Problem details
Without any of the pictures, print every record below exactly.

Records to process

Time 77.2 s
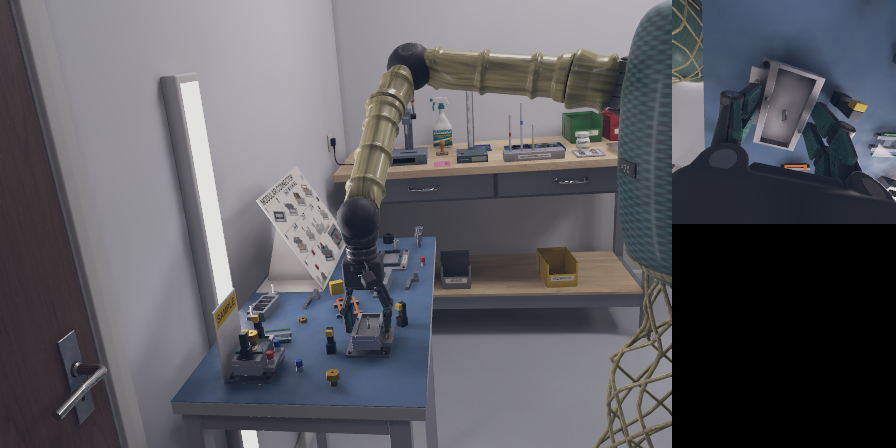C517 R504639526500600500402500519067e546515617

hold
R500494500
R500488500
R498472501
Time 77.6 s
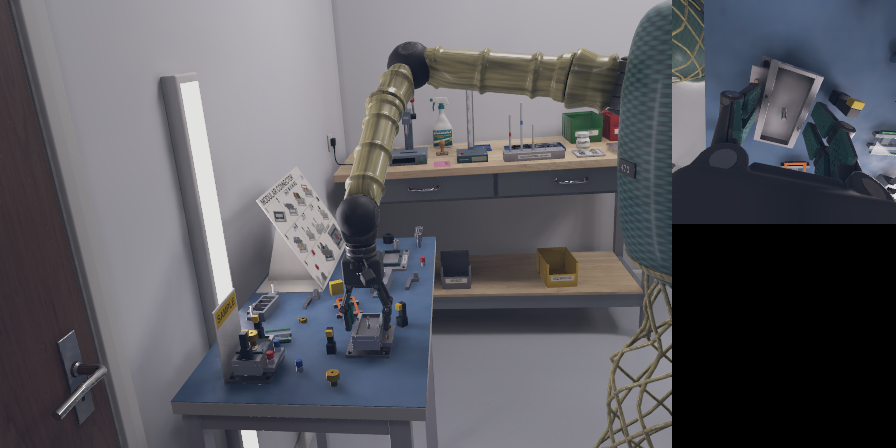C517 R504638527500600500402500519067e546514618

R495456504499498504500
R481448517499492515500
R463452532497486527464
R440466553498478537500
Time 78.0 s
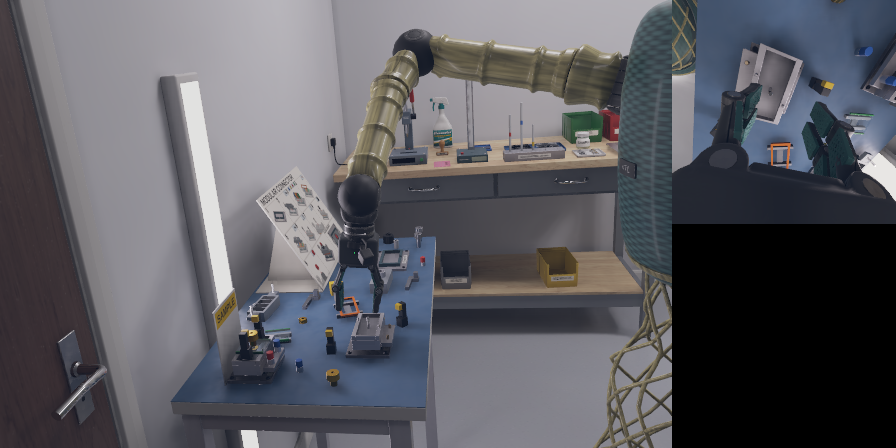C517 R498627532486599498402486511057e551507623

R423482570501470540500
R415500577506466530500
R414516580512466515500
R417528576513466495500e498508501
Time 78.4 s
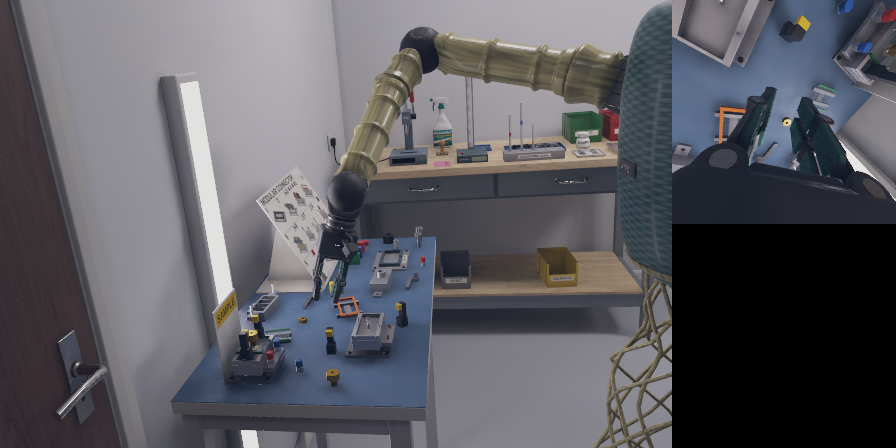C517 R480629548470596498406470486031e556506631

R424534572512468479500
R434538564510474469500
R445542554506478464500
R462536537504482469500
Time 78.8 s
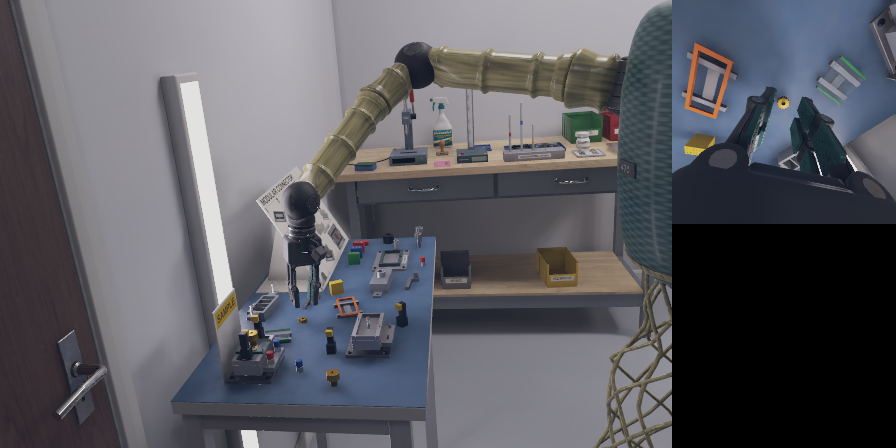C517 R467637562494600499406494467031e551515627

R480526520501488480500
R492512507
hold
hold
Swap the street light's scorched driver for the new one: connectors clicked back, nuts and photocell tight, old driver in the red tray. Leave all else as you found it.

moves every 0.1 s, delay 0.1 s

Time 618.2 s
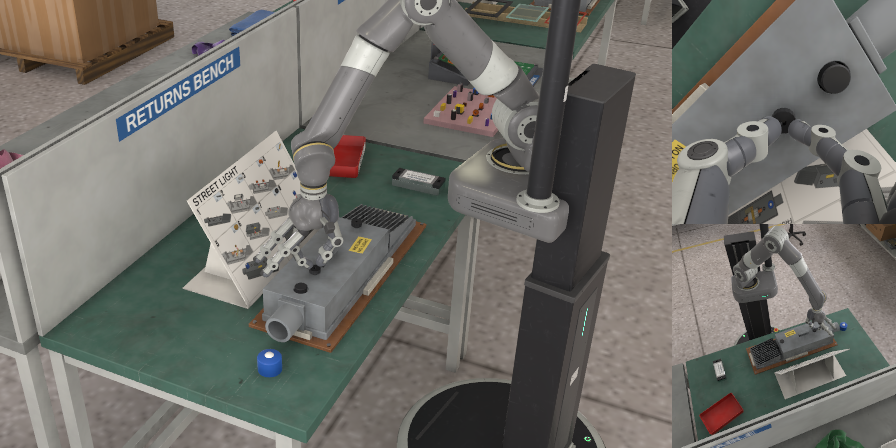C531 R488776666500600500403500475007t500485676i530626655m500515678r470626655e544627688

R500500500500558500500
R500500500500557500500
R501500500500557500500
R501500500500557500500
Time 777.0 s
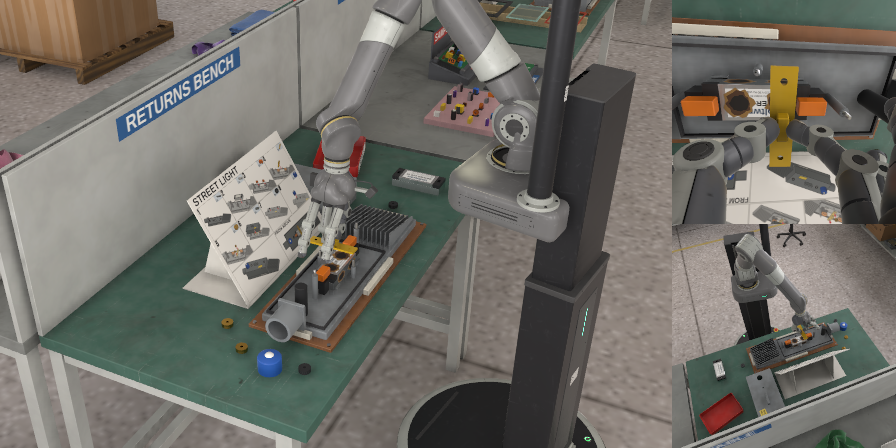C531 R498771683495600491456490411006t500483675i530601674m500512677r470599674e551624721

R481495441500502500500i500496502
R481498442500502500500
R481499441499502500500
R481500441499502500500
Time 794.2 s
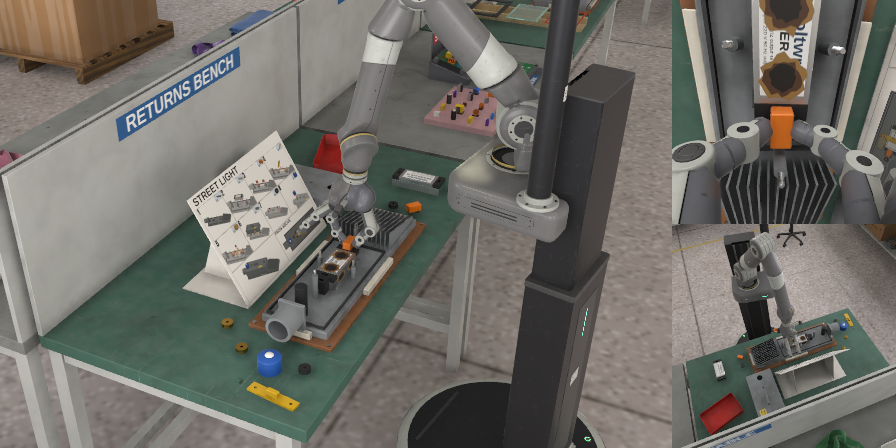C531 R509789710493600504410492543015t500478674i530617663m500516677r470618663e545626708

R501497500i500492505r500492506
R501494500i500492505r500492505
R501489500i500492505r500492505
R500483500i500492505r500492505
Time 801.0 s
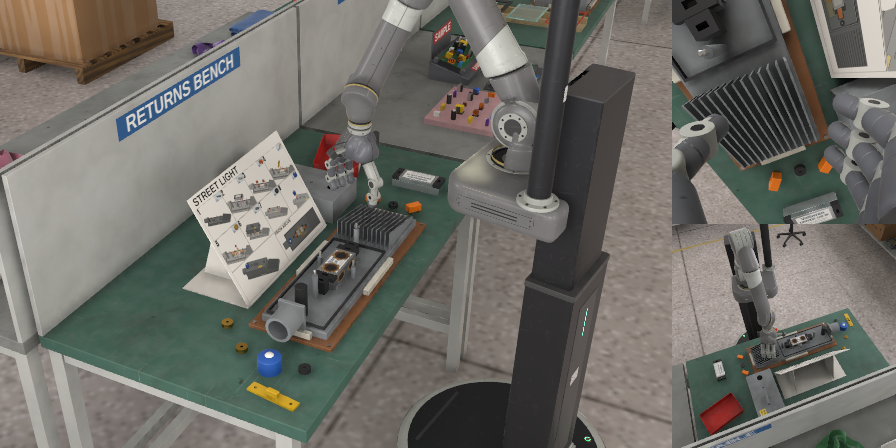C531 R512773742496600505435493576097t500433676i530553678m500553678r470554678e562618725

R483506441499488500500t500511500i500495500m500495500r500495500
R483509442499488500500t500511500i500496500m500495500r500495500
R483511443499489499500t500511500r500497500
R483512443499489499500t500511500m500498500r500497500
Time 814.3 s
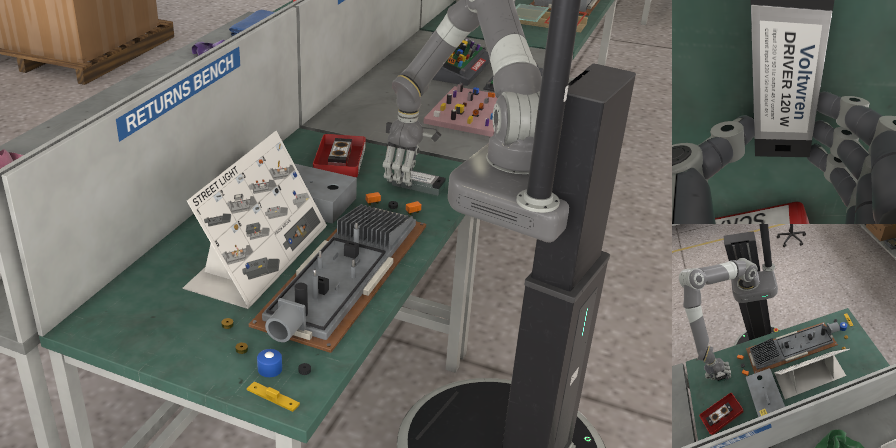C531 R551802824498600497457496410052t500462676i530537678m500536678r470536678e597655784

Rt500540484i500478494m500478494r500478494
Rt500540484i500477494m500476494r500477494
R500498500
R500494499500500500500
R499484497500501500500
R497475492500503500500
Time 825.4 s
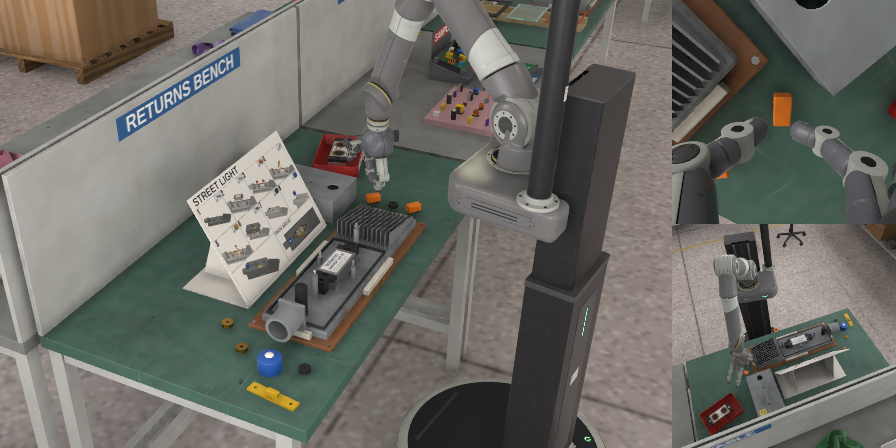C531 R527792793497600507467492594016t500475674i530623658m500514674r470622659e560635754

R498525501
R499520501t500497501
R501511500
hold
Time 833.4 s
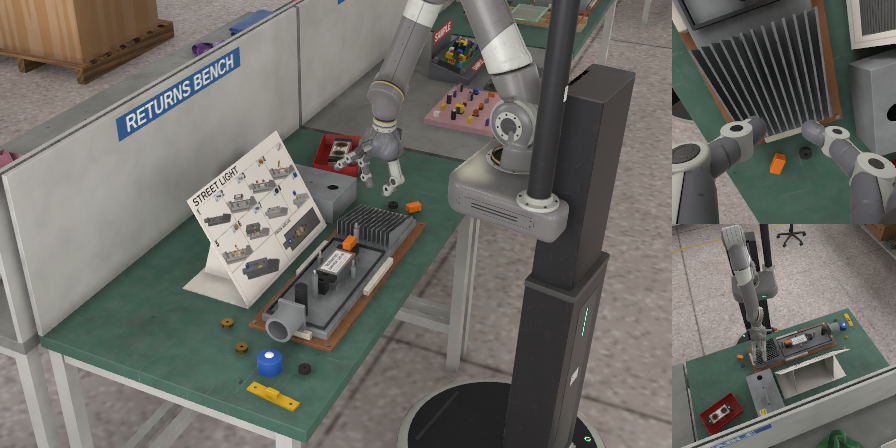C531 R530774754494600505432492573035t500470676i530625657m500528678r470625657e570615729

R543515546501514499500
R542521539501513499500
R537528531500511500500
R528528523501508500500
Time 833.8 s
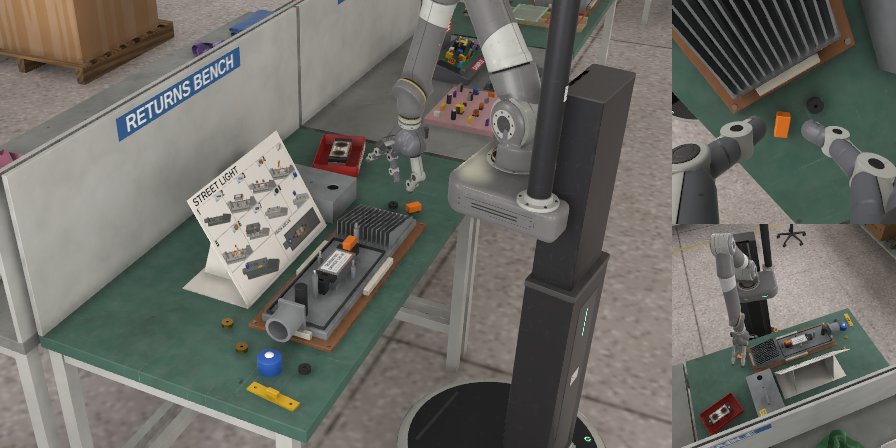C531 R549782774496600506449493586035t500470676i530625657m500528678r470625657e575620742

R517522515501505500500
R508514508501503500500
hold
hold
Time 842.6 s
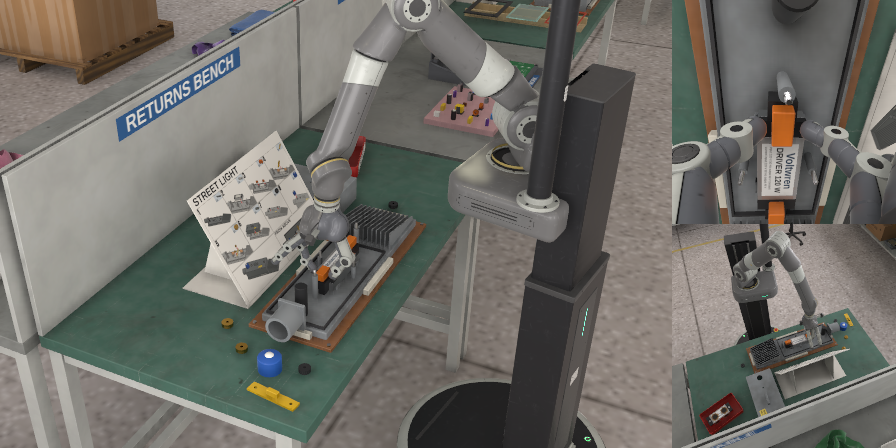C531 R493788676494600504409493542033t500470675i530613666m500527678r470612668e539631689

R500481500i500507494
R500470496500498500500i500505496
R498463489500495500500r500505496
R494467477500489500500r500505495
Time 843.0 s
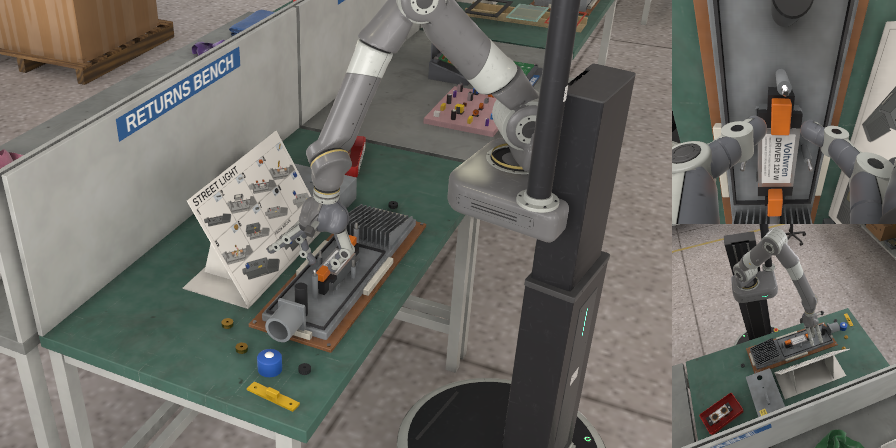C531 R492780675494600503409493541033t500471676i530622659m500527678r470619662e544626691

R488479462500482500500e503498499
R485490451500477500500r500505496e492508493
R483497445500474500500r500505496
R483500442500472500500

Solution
Time 77.2 s
C517 R504639526500600500402500519067e546515617

hold
R500494500
R500488500
R498472501
Time 77.6 s
C517 R504638527500600500402500519067e546514618

R495456504499498504500
R481448517499492515500
R463452532497486527464
R440466553498478537500
Time 78.0 s
C517 R498627532486599498402486511057e551507623

R423482570501470540500
R415500577506466530500
R414516580512466515500
R417528576513466495500e498508501
Time 78.4 s
C517 R480629548470596498406470486031e556506631

R424534572512468479500
R434538564510474469500
R445542554506478464500
R462536537504482469500
Time 78.8 s
C517 R467637562494600499406494467031e551515627

R480526520501488480500
R492512507
hold
hold
Swap the street light's scorched driver for the new one: connectors clicked back, nuts and photocell tight, old driver in the red tray. Leave all else as you found it.

moves every 0.1 s, delay 0.1 s

Time 618.2 s
C531 R488776666500600500403500475007t500485676i530626655m500515678r470626655e544627688

R500500500500558500500
R500500500500557500500
R501500500500557500500
R501500500500557500500
Time 777.0 s
C531 R498771683495600491456490411006t500483675i530601674m500512677r470599674e551624721

R481495441500502500500i500496502
R481498442500502500500
R481499441499502500500
R481500441499502500500
Time 794.2 s
C531 R509789710493600504410492543015t500478674i530617663m500516677r470618663e545626708

R501497500i500492505r500492506
R501494500i500492505r500492505
R501489500i500492505r500492505
R500483500i500492505r500492505
Time 801.0 s
C531 R512773742496600505435493576097t500433676i530553678m500553678r470554678e562618725

R483506441499488500500t500511500i500495500m500495500r500495500
R483509442499488500500t500511500i500496500m500495500r500495500
R483511443499489499500t500511500r500497500
R483512443499489499500t500511500m500498500r500497500
Time 814.3 s
C531 R551802824498600497457496410052t500462676i530537678m500536678r470536678e597655784

Rt500540484i500478494m500478494r500478494
Rt500540484i500477494m500476494r500477494
R500498500
R500494499500500500500
R499484497500501500500
R497475492500503500500
Time 825.4 s
C531 R527792793497600507467492594016t500475674i530623658m500514674r470622659e560635754

R498525501
R499520501t500497501
R501511500
hold
Time 833.4 s
C531 R530774754494600505432492573035t500470676i530625657m500528678r470625657e570615729

R543515546501514499500
R542521539501513499500
R537528531500511500500
R528528523501508500500
Time 833.8 s
C531 R549782774496600506449493586035t500470676i530625657m500528678r470625657e575620742

R517522515501505500500
R508514508501503500500
hold
hold
Time 842.6 s
C531 R493788676494600504409493542033t500470675i530613666m500527678r470612668e539631689

R500481500i500507494
R500470496500498500500i500505496
R498463489500495500500r500505496
R494467477500489500500r500505495
Time 843.0 s
C531 R492780675494600503409493541033t500471676i530622659m500527678r470619662e544626691

R488479462500482500500e503498499
R485490451500477500500r500505496e492508493
R483497445500474500500r500505496
R483500442500472500500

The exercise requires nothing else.